SÃO PAULO (Reuters) - Em sua adaptação elegante e sóbria da peça "Senhorita Julia", a atriz e cineasta norueguesa Liv Ullmann trabalha com dois polos de tensão: de gênero e de classe. É essa disputa que domina o filme, colocando em cada extremidade uma personagem feminina, e ao centro, quase como um tolo, a masculina.
O roteiro de "Miss Julie" foi adaptado pela própria diretora a partir da peça do sueco August Strindberg, mantendo o universo patriarcal de regras rígidas e pessoas oprimidas do século 19, embora tenha deslocado a ação para a Irlanda da mesma época.
Julie (Jessica Chastain) é uma moça ousada para o seu tempo. Enquanto o pai, um rico aristocrata, está viajando, durante uma noite de solstício, ela tenta seduzir o serviçal da casa, John (Colin Farrell). Acontece que esse é noivo da cozinheira, Kathleen (Samantha Morton), uma carola que não está disposta a perder seu futuro marido.
Durante essa noite, Julie desce até a cozinha onde encontra o casal e começa seu jogo de charme e poder. Ao longe, ouvem-se celebrações das pessoas da vila, afinal, é uma noite de festa. É também nesse momento que Julie mandou a cozinheira dar comida envenenada à sua cadela que está prenha de um vira-latas. O destino da cachorrinha, no entanto, pode ser apenas uma antecipação do que está por vir.
Julie quer John, mas John é ambicioso, e não quer Julie, mas quer o seu dinheiro. Kathleen também quer John, mas não tem armas, a não ser evocar Deus e os pecados que seu noivo estará cometendo ao se deixar seduzir pela filha do patrão. A disputa é entre as duas, e o prêmio (ou seja, a personagem masculina) é o que menos importa, no fundo. Ele é um pêndulo, ora de um lado, ora de outro, sem saber ao certo como agir diante de cada mulher.
Apesar da mudança de cenário, Ullmann se mantém fiel ao original, e joga o peso do filme em seus atores e na câmera austera, que beira a frieza, de seu fotógrafo Mikhail Krichman ("Leviatã"), que parece buscar mais que personagens, a disposição deles no castelo onde vivem, e como interagem com esse espaço.
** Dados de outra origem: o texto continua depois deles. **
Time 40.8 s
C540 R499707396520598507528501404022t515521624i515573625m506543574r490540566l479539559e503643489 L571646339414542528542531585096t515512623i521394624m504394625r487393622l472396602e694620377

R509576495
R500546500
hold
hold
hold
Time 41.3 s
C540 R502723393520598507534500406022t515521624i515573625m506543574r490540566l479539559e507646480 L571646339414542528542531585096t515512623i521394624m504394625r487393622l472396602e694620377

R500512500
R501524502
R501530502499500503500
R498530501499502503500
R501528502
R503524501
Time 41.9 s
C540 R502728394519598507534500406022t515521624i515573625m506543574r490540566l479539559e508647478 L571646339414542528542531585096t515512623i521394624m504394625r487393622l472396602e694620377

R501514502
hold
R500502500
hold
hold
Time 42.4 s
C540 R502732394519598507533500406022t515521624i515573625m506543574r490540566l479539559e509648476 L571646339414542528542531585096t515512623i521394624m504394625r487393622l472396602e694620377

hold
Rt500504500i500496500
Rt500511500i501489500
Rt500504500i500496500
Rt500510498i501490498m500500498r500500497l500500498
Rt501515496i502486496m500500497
Nesse sentido, "Miss Julie" remete ao teatro – mas o filme está longe de ser um "teatro filmado".
A certa altura, John realiza o sonho de Julie, e o pós-coito, no universo de Strindberg, é um mundo aristocrata em decadência, ou seja, não é algo bom. No filme, a diretora pode jogar outra luz nessa ação: é a transformação de estruturas. O fato de as três personagens mergulharem num inferno pessoal logo após esse momento se torna um indício de que a mudança será inevitável.
E o fato de ser uma mulher a adaptar uma peça que é tão cruel com as mulheres tem muito a dizer. Ullmann parece querer alertar Strindberg de algumas coisas que ele não sabia, ou fingia não saber. Quando as disputas se intensificam, e as mulheres são "colocadas em seus devidos lugares" – o que poderia ser uma barreira para o filme ultrapassar, na verdade, se torna um alerta, uma contenção que explicita os limites das estruturas – elas novamente! – e diz que nem tanta coisa mudou assim desde a estreia da peça e sua adaptação de 2014.